Die Molekülgeometrie ist linear, wie immer bei einem Kohlenstoffatom mit Dreifachbindung.

Ameisensäure: Das ist kompliziert zu erklären. An einem zentralen "C" malst du schräg nach rechts oben einen parallel verlaufenden Doppelstrich. An dessen Ende schreibst du ein "O". Dieses "O" bekommt jetzt noch zwei Striche wie ein Dach oder eine Pfeilspitze, weil Sauerstoff zwei nichtbindende Elektronenpaare hat. Nach links unten malst du einen Strich, an dessen Ende du wieder ein "O" schreibst. Von diesem zweiten "O" geht nun noch ein waagerechter Strich aus, an dessen Ende ein "H" hingehört. Auch dieses zweite "O" bekommt noch zwei Striche für seine beiden nichtbindenden Elektronenpaare. Nun fehlt nur noch ein weiterer waagerechter Strich, der vom "C" ausgeht und nach links geht. An dessen Ende steht noch einmal ein "H".

Die Geometrie ist etwas kompliziert. Vom zentralen "C" aus gesehen handelt es sich um eine so genannte trigonal-planare Geometrie (drei Ecken in einer ebene), denn eine Ecke bildet das "H", das mit dem "C" verbunden ist, die anderen Ecken bildet das einzelne "O" bzw. die OH-Gruppe. Vom "O" der OH-Gruppe aus gesehen ist die Geometrie aber gewinkelt wie beim Wasser-Molekül.

Phosphorwasserstoff (genauer Monophosphan): siehe Ammoniak (analog genau das gleiche!).

Chloroform (eigentlich Trichlormethan): siehe Methan (analog genau das gleiche, nur dass drei der Wasserstoffe durch "Cl" ersetzt werden und jedes dieser "Cl"s noch drei Striche um sich herum bekommt, da Chlor drei freie (nichtbindende) Elektronenpaare hat.

Phosgen (eigentlich Carbonyldichlorid oder Kohlenmonoxiddichlorid): Lewisformel: Ein zentrales "C". Davon ausgehend ein paralleler Doppelstrich nach oben. Am Ende ein "O" mit einem Dach von zwei Strichen, die sich nicht berühren. Schräg nach links und rechts ein Strich mit jeweils einem "Cl" am Ende.
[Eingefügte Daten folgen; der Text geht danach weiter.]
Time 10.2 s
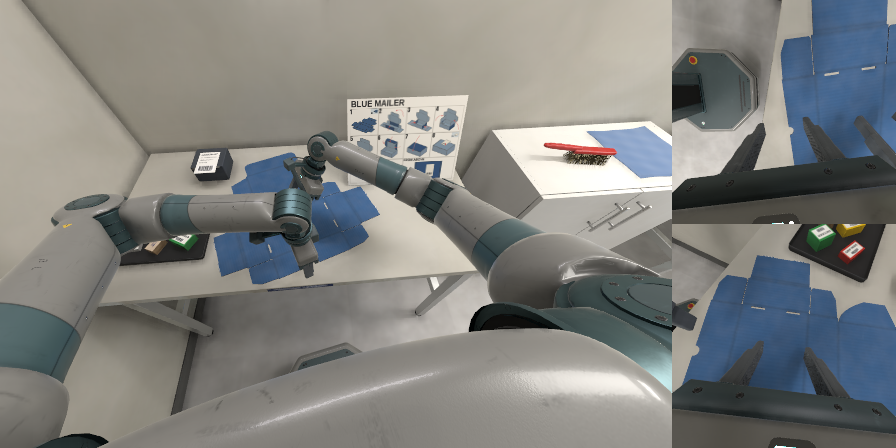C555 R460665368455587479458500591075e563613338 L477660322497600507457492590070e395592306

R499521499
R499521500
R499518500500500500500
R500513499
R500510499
Um jedes dieser "Cl"s drei Striche.

Geometrie: trigonal-planar.

Siliciumterachlorid: wie Methan, nur dass anstelle des zentralen C-Atoms ein "Si" steht und die vier "H"s durch vier "Cl"s ersetzt werden müssen. Um alle "Cl"s gehören außerdem noch jeweils drei Striche.

Ethin: H-C(drei parallele Striche übereinander)C-H. Keine weiteren Striche. Geometrie linear (wie immer, wenn Kohlenstoffatome Dreifachbindungen ausbilden).

Ethen: Du zeichnest zwei "C"s auf einer Waagerechten und malst zwischen sie zwei parallele Striche übereinander (etwa so: "C=C"). Nun malst du vom linken "C" einen Strich schräg nach oben und einen schräg nach unten. An beide Enden kommt jeweils ein "H". Das gleich machst du jetzt auch am rechten "C".

Geometrie: Von beiden "C"s aus gesehen trigonal-planar.

Puuuuh, fertig. Ich hoffe, die Beschreibungen waren Verständlich. LG von der Waterkant.

ohhhhh vielen vielen Dank! Wir mussten genau den gleichen Zettel auch grad machen....vielen dank für deine ausführliche antwort!